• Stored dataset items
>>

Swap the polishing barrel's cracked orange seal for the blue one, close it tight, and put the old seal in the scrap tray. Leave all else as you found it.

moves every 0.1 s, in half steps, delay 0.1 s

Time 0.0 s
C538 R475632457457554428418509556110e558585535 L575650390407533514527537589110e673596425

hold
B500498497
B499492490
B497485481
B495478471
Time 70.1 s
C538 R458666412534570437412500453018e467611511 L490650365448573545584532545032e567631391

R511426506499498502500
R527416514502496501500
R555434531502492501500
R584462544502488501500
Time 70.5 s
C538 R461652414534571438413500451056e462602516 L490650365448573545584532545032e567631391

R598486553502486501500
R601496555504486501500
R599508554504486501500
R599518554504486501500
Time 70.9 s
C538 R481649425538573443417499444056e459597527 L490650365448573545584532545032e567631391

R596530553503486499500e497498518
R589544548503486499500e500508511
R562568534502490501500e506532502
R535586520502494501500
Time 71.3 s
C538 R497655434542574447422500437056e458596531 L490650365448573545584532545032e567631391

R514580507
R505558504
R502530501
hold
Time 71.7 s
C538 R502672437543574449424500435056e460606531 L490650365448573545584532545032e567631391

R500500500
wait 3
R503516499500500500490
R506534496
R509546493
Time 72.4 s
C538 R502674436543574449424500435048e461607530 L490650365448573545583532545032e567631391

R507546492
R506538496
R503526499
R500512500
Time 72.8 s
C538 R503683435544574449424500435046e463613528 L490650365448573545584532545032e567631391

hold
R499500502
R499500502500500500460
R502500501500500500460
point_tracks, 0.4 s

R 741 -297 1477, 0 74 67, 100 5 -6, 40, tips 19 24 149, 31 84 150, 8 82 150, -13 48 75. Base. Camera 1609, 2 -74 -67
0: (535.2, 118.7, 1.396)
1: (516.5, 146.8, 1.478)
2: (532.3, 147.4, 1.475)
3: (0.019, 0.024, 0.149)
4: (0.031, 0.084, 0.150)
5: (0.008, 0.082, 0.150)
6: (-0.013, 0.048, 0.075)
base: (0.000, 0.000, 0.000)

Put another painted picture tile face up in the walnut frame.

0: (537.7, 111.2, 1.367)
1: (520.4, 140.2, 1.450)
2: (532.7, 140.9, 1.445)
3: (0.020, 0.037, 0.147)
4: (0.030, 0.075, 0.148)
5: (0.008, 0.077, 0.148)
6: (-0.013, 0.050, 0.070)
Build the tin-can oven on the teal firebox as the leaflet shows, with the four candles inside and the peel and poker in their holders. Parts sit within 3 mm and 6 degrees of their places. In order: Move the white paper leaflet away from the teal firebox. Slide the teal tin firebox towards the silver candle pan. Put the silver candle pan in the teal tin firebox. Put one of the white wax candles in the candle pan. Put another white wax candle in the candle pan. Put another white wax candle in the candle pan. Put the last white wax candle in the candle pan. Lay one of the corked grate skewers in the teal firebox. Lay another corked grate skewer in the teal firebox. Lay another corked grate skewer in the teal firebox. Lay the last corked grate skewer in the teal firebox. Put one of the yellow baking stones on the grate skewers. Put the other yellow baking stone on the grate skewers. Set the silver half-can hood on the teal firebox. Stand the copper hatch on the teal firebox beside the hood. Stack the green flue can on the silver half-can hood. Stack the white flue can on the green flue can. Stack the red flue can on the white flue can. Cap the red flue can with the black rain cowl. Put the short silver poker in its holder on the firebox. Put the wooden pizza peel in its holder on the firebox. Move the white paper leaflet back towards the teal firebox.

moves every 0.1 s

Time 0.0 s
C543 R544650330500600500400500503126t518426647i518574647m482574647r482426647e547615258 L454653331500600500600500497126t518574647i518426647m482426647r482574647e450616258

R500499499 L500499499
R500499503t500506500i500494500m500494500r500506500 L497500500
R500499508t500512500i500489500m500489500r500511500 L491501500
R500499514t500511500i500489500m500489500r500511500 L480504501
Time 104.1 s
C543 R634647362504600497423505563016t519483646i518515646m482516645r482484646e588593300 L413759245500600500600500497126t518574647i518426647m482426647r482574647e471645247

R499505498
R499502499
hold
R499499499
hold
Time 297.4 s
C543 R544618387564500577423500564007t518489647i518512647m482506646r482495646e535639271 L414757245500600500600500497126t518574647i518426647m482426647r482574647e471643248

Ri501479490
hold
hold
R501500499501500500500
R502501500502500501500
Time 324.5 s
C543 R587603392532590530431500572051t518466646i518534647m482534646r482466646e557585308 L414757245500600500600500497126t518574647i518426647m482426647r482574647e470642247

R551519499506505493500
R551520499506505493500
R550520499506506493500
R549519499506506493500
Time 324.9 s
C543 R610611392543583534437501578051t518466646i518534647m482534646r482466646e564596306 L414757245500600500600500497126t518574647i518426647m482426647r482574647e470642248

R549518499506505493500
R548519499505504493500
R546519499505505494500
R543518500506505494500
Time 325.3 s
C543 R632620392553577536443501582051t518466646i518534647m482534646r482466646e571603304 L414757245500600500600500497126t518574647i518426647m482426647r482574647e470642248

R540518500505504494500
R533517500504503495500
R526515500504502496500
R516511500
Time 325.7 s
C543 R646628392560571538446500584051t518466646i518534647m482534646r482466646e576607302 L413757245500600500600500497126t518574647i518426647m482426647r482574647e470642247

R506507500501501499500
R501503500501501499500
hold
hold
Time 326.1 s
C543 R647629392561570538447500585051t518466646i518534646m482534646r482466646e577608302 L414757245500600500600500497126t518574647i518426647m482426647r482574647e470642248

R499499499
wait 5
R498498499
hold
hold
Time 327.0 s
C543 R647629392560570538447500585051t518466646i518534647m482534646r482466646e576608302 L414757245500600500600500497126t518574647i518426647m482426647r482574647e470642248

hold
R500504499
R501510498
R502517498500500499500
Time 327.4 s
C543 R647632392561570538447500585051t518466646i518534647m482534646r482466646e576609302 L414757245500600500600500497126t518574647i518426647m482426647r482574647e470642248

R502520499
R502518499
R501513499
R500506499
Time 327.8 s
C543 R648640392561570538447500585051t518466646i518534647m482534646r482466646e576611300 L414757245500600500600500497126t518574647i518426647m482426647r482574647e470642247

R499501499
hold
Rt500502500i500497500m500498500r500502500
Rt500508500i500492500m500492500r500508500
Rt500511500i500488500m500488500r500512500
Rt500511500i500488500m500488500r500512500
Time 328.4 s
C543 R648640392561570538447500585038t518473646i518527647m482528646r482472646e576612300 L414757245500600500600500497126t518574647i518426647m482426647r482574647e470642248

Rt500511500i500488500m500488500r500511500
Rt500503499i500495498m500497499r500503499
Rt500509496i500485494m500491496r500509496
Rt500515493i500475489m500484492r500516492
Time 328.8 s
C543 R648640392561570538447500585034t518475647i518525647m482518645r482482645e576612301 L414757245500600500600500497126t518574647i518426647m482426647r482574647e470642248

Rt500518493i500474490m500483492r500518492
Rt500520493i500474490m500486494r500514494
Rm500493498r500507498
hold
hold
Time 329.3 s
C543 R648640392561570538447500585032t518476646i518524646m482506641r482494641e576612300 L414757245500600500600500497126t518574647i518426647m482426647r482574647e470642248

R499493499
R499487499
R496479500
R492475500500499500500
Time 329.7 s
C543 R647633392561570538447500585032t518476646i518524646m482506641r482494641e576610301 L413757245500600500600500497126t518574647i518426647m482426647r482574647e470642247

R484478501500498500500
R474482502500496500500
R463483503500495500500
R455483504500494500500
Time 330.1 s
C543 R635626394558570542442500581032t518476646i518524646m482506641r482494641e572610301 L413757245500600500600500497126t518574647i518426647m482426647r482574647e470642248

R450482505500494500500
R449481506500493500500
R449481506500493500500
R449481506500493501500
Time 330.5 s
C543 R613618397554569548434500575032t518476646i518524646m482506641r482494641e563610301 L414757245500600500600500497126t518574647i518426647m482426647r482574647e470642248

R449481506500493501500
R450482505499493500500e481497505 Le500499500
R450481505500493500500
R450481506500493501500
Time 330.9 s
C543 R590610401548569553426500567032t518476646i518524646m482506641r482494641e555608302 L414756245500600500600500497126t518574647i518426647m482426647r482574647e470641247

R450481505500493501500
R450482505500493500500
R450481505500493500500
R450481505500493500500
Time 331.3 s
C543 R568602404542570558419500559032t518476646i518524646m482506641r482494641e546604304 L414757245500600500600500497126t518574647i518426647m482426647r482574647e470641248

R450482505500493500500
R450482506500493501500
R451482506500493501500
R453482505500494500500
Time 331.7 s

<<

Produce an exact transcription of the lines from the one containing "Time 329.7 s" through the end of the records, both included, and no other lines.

Time 329.7 s
C543 R647633392561570538447500585032t518476646i518524646m482506641r482494641e576610301 L413757245500600500600500497126t518574647i518426647m482426647r482574647e470642247

R484478501500498500500
R474482502500496500500
R463483503500495500500
R455483504500494500500
Time 330.1 s
C543 R635626394558570542442500581032t518476646i518524646m482506641r482494641e572610301 L413757245500600500600500497126t518574647i518426647m482426647r482574647e470642248

R450482505500494500500
R449481506500493500500
R449481506500493500500
R449481506500493501500
Time 330.5 s
C543 R613618397554569548434500575032t518476646i518524646m482506641r482494641e563610301 L414757245500600500600500497126t518574647i518426647m482426647r482574647e470642248

R449481506500493501500
R450482505499493500500e481497505 Le500499500
R450481505500493500500
R450481506500493501500
Time 330.9 s
C543 R590610401548569553426500567032t518476646i518524646m482506641r482494641e555608302 L414756245500600500600500497126t518574647i518426647m482426647r482574647e470641247

R450481505500493501500
R450482505500493500500
R450481505500493500500
R450481505500493500500
Time 331.3 s
C543 R568602404542570558419500559032t518476646i518524646m482506641r482494641e546604304 L414757245500600500600500497126t518574647i518426647m482426647r482574647e470641248

R450482505500493500500
R450482506500493501500
R451482506500493501500
R453482505500494500500
Time 331.7 s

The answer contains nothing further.